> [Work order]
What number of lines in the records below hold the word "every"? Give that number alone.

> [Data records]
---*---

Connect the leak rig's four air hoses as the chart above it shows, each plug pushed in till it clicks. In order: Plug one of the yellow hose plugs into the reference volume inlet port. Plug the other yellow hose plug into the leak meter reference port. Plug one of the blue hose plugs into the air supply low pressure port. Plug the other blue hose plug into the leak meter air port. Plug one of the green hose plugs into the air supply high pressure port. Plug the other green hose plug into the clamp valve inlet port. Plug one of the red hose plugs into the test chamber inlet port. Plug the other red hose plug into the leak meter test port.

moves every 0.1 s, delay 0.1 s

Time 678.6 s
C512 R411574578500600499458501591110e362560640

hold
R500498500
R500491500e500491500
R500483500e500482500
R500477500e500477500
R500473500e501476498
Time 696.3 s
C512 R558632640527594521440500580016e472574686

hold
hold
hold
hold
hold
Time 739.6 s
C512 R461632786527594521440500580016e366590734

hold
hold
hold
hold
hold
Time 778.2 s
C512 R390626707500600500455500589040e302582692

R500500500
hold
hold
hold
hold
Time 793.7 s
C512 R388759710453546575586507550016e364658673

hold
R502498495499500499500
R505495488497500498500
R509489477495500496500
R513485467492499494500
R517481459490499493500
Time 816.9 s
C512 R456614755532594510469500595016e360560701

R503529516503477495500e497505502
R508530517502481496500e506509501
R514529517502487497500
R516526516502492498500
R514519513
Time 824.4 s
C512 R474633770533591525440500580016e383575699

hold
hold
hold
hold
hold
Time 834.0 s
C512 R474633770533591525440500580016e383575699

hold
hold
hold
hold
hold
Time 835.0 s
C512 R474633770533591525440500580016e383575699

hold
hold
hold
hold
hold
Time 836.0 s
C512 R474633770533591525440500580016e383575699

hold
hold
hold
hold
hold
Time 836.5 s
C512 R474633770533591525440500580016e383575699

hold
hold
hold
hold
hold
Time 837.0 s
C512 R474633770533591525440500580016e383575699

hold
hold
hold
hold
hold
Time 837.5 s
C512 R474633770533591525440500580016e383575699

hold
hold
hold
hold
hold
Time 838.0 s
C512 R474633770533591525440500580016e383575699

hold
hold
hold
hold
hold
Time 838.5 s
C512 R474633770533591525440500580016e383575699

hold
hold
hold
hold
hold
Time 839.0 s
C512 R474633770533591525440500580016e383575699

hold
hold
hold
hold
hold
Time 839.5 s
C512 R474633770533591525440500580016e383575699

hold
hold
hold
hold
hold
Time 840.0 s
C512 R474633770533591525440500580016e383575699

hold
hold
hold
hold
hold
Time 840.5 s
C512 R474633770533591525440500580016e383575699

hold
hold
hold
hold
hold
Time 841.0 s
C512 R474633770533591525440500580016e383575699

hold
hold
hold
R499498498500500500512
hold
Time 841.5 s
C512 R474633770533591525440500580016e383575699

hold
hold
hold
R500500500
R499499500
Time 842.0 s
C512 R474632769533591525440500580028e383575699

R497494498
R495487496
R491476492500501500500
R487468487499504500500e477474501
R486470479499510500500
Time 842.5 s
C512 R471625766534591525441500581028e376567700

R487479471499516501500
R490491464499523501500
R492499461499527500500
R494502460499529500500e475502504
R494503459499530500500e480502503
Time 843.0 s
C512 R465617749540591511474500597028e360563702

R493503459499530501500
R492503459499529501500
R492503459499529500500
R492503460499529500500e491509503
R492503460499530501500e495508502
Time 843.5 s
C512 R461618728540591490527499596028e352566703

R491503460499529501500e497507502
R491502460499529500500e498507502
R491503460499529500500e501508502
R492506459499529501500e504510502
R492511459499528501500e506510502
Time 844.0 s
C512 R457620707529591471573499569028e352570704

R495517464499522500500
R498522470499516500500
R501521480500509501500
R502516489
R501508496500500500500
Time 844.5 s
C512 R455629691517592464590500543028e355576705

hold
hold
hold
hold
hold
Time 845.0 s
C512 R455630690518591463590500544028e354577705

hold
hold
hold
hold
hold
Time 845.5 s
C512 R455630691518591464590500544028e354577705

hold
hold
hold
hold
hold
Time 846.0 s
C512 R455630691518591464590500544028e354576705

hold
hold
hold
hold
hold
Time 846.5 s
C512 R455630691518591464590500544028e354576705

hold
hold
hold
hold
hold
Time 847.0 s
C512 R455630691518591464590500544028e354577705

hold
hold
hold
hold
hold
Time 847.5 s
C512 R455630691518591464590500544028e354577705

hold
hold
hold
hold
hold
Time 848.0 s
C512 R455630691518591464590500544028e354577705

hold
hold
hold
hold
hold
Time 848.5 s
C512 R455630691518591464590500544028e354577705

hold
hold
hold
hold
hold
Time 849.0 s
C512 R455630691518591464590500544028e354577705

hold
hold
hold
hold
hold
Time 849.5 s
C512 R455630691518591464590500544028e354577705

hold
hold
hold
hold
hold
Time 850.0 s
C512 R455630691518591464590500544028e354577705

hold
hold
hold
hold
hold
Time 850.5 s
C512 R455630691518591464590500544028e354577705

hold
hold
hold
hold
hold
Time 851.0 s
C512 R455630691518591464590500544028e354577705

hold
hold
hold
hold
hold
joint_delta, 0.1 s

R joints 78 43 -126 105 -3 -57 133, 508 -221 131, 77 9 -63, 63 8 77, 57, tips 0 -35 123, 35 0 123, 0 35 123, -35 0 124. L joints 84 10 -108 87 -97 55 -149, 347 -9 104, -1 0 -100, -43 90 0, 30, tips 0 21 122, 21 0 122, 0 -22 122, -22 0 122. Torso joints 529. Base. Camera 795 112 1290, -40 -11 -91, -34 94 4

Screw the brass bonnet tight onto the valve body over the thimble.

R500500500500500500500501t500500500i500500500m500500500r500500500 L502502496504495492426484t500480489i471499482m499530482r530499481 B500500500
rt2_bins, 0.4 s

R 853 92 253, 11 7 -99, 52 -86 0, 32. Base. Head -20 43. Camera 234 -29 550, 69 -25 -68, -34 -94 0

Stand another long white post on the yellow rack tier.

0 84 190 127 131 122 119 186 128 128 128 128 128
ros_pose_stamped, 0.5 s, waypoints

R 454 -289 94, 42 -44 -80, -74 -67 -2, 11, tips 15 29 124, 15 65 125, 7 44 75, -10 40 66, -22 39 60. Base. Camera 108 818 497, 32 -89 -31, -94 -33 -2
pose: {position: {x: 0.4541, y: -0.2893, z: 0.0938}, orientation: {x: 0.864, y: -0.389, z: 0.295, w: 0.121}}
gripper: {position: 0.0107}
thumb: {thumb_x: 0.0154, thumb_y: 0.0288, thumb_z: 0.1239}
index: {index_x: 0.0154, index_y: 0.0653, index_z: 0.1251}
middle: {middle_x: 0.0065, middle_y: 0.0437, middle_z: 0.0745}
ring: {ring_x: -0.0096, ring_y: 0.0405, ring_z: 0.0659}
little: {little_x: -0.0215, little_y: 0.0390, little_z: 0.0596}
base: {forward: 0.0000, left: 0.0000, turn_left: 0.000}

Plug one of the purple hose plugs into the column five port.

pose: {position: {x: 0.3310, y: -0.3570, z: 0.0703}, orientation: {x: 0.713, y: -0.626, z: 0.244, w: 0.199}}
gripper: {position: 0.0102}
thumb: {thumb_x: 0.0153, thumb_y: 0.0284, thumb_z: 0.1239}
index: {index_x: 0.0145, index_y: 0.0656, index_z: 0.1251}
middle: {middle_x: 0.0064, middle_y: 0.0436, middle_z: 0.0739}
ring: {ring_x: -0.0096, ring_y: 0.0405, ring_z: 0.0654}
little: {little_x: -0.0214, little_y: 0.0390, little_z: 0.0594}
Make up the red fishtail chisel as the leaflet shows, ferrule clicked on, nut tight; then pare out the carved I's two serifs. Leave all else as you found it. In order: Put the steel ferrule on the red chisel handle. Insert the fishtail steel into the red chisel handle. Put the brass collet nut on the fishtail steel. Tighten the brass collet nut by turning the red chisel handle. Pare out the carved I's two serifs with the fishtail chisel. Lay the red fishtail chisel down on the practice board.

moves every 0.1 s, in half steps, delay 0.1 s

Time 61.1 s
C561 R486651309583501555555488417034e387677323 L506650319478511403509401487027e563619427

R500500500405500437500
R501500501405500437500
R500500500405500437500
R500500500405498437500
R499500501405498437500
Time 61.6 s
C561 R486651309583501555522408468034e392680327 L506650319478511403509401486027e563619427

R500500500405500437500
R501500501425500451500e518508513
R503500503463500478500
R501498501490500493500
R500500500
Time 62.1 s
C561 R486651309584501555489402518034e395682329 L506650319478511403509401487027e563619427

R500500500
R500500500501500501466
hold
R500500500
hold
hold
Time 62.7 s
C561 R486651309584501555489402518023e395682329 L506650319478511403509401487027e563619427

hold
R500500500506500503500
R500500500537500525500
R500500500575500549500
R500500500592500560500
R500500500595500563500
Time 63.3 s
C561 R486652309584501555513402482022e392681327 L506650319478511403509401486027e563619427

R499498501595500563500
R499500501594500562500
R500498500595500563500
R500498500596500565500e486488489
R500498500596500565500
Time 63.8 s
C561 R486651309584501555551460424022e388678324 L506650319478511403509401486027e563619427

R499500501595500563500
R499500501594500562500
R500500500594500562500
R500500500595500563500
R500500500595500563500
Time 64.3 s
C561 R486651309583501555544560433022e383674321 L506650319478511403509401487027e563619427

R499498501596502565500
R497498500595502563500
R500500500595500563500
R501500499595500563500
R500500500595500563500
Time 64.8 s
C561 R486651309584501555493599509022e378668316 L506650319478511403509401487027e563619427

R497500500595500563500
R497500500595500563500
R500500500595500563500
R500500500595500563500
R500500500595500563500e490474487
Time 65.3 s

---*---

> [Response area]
2